Comment ? Que dites-vous ? La crise européenne ? Bof… non, elle n’est pas résolue, mais on trouvera bien quelque chose ! L’euro est « irréversible », c’est Mario Draghi qui l’a dit — et chacun sait que la parole d’un banquier central est d’or. Quant à l’économie américaine, c’est la plus dynamique et la plus résiliente au monde — ça aussi, c’est un banquier central qui l’a dit, de mémoire.
Donc pourquoi s’inquiéter ?
Il n’y a pas à dire, cher lecteur, les marchés ont une mémoire de poisson rouge… et tant mieux : ne dit-on pas parfois de l’ignorance qu’elle est une félicité ?
En tout cas, c’est ainsi que le CAC 40 a pu s’envoler de 2,76% hier, repassant la barrière des 3 000 et terminant à 3 055,39 points (et tant pis si le volume — 2,4 milliards d’euros échangés seulement — est sans doute pour beaucoup dans cette amplitude).
Le Footsie londonien engrangeait plus modestement +1,02%, tandis qu’à Francfort, on faisait sauter les bouchons de champagne avec +3,11% pour le DAX. Même l’euro a gagné un peu de terrain sur le dollar.
Côté US, même humeur joyeuse. Le Dow Jones a fusé de 2,87%, à 12 103,58 points. Le S&P 500 grimpait quant à lui de 2,98%, à 1 241,30 points… et enfin le Nasdaq emmenait les technologiques pas moins de 3,19% plus haut, à 2 603,73 points.

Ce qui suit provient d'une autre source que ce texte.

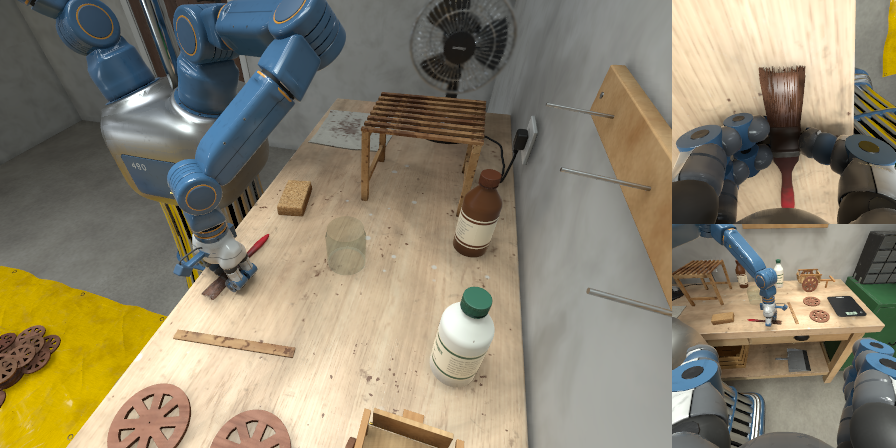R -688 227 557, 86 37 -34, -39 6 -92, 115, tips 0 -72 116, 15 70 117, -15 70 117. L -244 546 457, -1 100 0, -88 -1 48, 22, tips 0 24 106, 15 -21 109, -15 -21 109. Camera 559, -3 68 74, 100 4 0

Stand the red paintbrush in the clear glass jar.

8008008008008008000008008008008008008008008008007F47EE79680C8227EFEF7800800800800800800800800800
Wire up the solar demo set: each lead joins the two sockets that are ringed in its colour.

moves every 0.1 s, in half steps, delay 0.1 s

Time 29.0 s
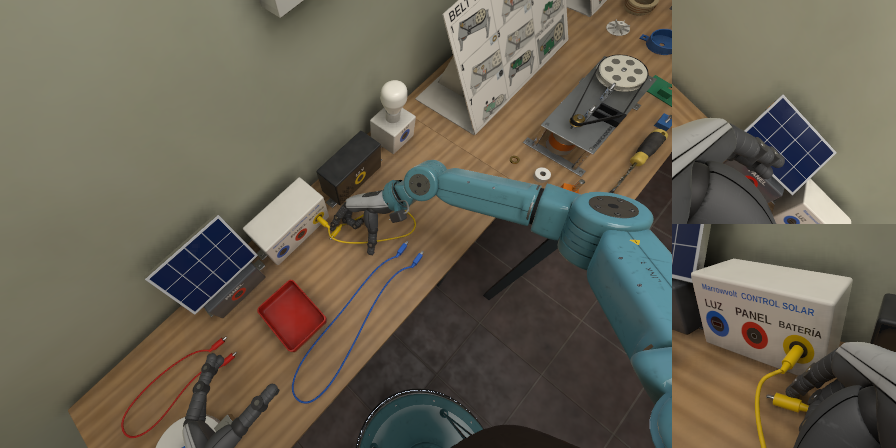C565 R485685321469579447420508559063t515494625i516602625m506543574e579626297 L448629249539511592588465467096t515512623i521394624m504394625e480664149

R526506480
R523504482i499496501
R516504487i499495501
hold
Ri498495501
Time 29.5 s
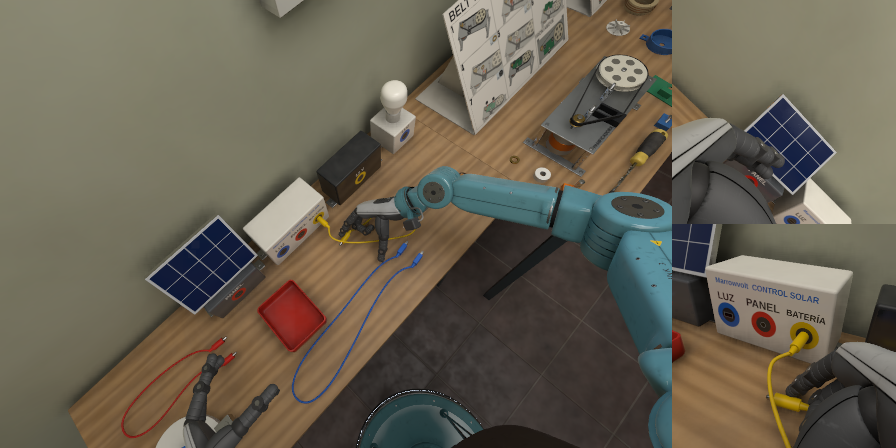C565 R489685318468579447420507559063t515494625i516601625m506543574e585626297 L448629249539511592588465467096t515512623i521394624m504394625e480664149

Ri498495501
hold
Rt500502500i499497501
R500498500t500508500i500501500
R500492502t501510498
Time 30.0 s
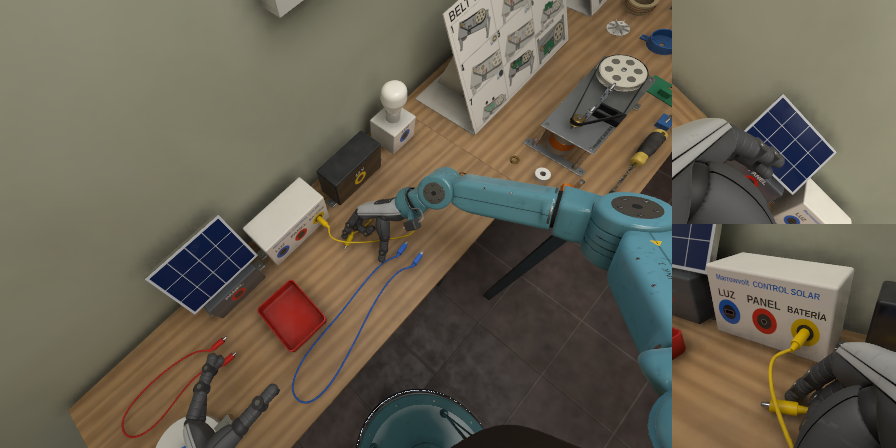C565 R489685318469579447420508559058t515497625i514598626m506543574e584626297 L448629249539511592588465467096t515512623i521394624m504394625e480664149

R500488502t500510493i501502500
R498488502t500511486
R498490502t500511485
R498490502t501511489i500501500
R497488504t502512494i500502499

▪ Mais enfin, vous direz-vous, qu’est-ce qu’ils ont à n’être jamais contents, à la Chronique Agora !
Le département du Commerce US a annoncé hier que les mises en chantier ont grimpé de 9,3% le mois dernier — on n’avait plus vu un tel niveau depuis mars 2010, selon Investir. Si l’immobilier se reprend aux Etats-Unis, le reste ne devrait plus tarder à suivre…
En Europe aussi, il y avait de bonnes nouvelles : l’indice IFO du climat des affaires en Allemagne a gagné 0,6 point à 107,2 (contre un repli à 106,1 attendu).
Et surtout, surtout… les obligations espagnoles ont retrouvé la faveur des investisseurs lors d’une adjudication de dette : « non seulement l’Espagne a vendu plus de dette que prévu (5,64 milliards d’euros) », explique encore Investir, « mais en plus les rendements étaient en forte baisse, de l’ordre de deux à trois fois. Le rendement moyen du papier à trois mois est retombé à 1,735% contre 5,11% lors d’une adjudication précédente, tandis que celui de l’émission à six mois s’est détendu à 2,435% contre 5,227% ».
Et voilà très précisément ce qui nous met de mauvaise humeur, cher lecteur : le retour au « comme avant ». La continuation de l’endettement, des déficits et de la zombification de l’économie, au lieu de purger le système une bonne fois pour toutes — pour repartir sur des bases saines.
L’Espagne peut continuer à s’endetter, youpi ! Il en sera sans doute de même pour l’Italie, la Grèce, la France et tutti quanti. Prêtons 150 milliards d’euros au FMI afin qu’il nous les re-prête dans quelques semaines, arrangeons quelques sommets ici et là pour pacifier les marchés, faisons marcher la planche à billets : après nous le déluge — même s’il a lieu demain.
En attendant, nous, nous continuons de guetter les signes d’une vraie reprise… et d’acheter de l’or, à défaut de nous construire une arche.